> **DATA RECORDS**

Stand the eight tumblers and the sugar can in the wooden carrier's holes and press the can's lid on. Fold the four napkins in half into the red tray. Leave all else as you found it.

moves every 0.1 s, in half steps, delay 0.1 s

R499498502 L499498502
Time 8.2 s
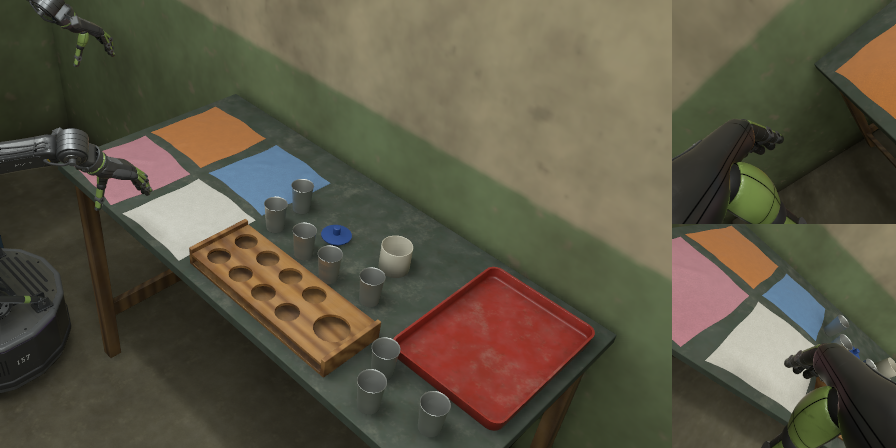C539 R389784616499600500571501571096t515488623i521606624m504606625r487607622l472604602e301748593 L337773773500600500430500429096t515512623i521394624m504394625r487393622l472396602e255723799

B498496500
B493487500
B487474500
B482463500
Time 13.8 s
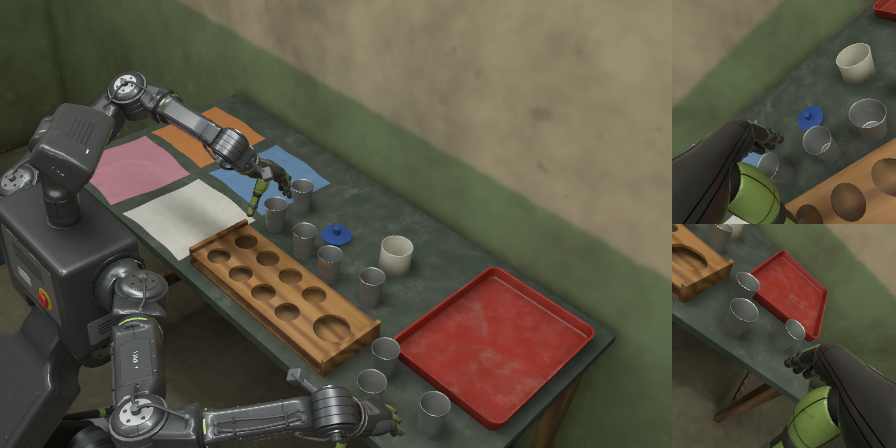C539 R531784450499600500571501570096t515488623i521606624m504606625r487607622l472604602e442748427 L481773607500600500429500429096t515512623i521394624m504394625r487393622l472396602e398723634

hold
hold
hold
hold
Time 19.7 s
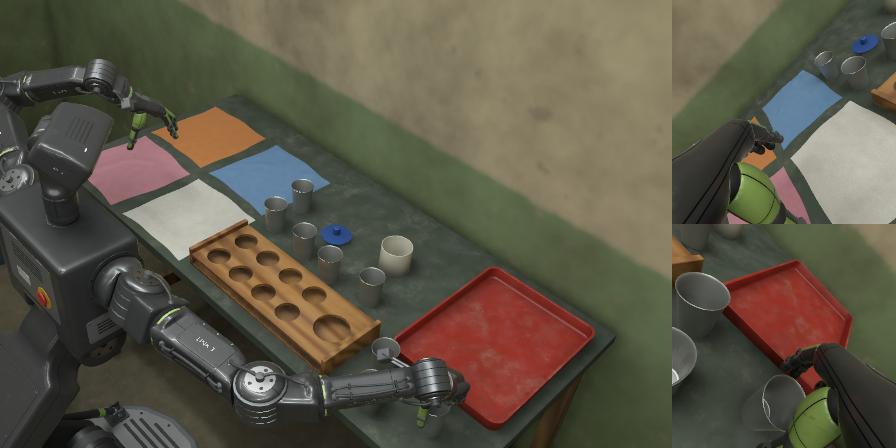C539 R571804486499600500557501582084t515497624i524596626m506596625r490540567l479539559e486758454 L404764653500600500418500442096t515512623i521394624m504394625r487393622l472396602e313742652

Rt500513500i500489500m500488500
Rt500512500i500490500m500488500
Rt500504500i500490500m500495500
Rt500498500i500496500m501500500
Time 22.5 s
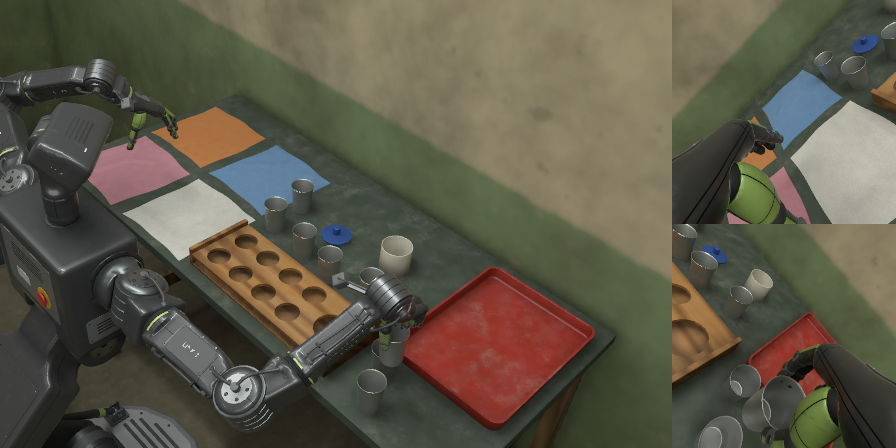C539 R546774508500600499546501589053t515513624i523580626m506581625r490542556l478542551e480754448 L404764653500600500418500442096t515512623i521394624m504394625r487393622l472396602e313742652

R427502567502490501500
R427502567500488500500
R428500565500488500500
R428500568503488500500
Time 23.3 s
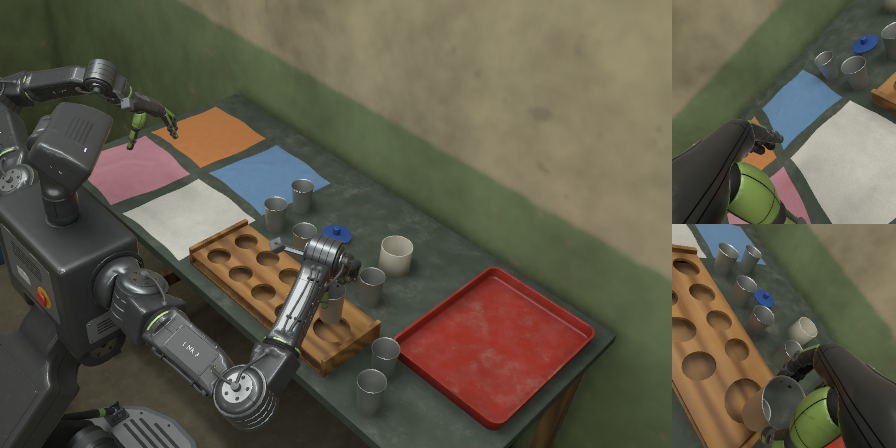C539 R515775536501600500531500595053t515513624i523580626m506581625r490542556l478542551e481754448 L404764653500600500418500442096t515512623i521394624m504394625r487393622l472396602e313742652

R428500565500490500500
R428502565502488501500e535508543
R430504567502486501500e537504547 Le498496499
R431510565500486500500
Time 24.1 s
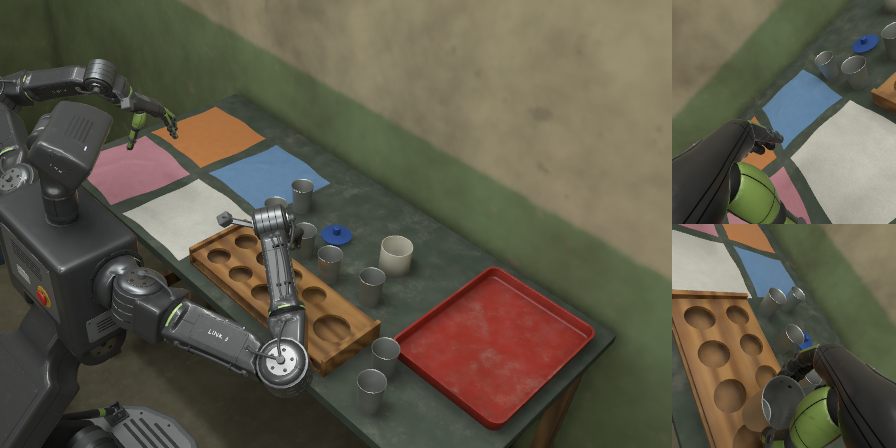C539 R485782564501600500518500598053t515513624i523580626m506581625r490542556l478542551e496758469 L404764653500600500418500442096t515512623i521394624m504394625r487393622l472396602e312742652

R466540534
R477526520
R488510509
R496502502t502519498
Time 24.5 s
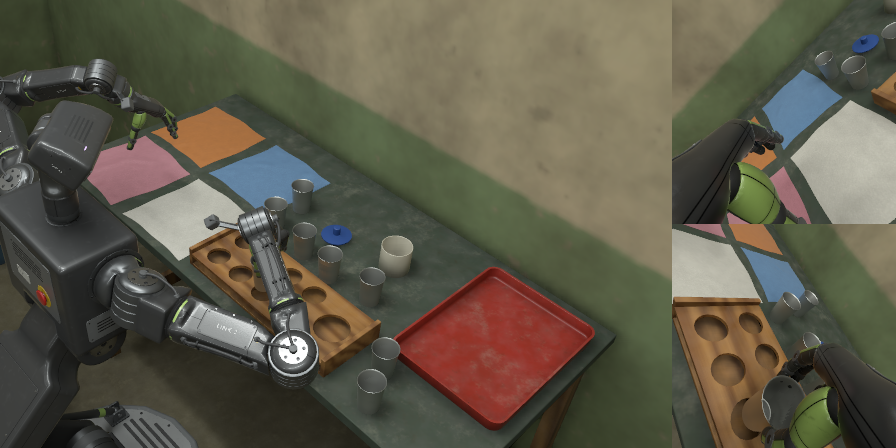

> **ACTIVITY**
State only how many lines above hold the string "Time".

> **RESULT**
7